I realize there are similar questions, but none of them solved my problem. I have a ASP.net Core API with JWT bearer token authentication against Azure AD. Now I also have an Angular SPA using the MSAL library that retrieves data from this API. For authorization I use user groups that are registered with the app in Azure AD. This part works like a charm.
Within this user group I have different user roles which also are transmitted correctly in the Bearer token field in the header, so some parts of the API can only be accessed by users in this group having an Admin role. This also works perfectly.
Now on the Angular side I want to display some links to Admin users that are invisible to Users. These are the links retrieving data from the API part that only works for Admin users. To hide/show these links I need to know if the user is in the Admin group. When decoding the Bearer token from the header, it shows me the user groups and roles I have configured in the app manifest in the decoded token:
[...],
"given_name": "JohnDoe",
"groups": [
"abcdef12-3456-7890-abcd-ef0123456789"
],
[...],
"roles": [
"MyAdminRole"
],
[...]
Now when I try to access the token from my Angular app, I get a list of all groups the user is in and absolutely no roles.
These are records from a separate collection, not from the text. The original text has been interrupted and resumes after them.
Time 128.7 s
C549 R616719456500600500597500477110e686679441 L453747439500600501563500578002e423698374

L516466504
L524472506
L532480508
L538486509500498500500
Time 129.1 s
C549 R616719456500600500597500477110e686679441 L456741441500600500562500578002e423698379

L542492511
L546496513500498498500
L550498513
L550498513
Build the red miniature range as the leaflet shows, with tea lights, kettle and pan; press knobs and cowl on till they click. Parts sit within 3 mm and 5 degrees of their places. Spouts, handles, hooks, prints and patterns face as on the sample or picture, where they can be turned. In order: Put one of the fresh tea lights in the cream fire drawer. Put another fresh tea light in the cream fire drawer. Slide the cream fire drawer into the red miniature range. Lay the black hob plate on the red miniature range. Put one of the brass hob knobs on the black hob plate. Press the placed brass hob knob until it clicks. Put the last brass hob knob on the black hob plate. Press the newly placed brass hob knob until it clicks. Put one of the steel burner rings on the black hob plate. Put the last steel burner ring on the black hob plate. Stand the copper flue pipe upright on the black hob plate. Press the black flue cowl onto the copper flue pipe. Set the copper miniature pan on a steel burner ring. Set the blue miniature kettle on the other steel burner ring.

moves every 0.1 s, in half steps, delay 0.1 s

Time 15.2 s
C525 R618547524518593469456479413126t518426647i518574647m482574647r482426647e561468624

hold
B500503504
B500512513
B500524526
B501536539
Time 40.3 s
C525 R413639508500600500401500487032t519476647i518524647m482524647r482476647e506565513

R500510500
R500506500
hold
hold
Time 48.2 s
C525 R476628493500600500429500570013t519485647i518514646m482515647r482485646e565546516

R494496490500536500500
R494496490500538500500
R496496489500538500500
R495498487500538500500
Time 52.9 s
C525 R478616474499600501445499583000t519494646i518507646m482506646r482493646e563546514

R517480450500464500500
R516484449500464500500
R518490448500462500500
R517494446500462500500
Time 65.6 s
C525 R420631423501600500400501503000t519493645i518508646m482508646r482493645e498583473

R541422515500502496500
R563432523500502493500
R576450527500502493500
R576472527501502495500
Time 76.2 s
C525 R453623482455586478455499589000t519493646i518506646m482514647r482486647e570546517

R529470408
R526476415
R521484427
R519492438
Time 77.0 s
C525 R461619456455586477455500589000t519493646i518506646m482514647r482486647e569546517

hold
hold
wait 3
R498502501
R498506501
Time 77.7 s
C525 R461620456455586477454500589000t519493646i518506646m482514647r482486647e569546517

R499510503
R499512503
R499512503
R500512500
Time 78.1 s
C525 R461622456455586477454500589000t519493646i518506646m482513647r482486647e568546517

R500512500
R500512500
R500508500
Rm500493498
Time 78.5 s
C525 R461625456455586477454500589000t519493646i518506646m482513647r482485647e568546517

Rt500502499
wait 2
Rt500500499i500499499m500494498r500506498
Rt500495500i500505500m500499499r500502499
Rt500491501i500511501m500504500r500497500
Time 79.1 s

In my component I use this line to access the token:
import { JwtHelperService } from '@auth0/angular-jwt';
import { MsalService } from '@azure/msal-angular';
constructor(private jwtHelper: JwtHelperService, private authService: MsalService, http: HttpClient, @Inject('BASE_URL') baseUrl: string)
{
let token: string = localStorage.getItem("msal.idtoken");
console.log(this.jwtHelper.decodeToken(token));
}
Now this is what is logged on the console (removed ids):
{aud: "xxxxxxxx-xxxx-xxxx-xxxx-xxxxxxxxxxxx", iss: "https://login.microsoftonline.com/8xxxxxxxx-xxxx-xxxx-xxxx-xxxxxxxxxxxx/v2.0", iat: 1590411759, nbf: 1590411759, exp: 1590415659, …}
aio: "xxxxxxxxxxxxxxxxxxxN"
aud: "xxxxxxxx-xxxx-xxxx-xxxx-xxxxxxxxxxxx"
exp: 1590415659
groups: Array(5)
0: "xxxxxxxx-xxxx-xxxx-xxxx-xxxxxxxxxxxx"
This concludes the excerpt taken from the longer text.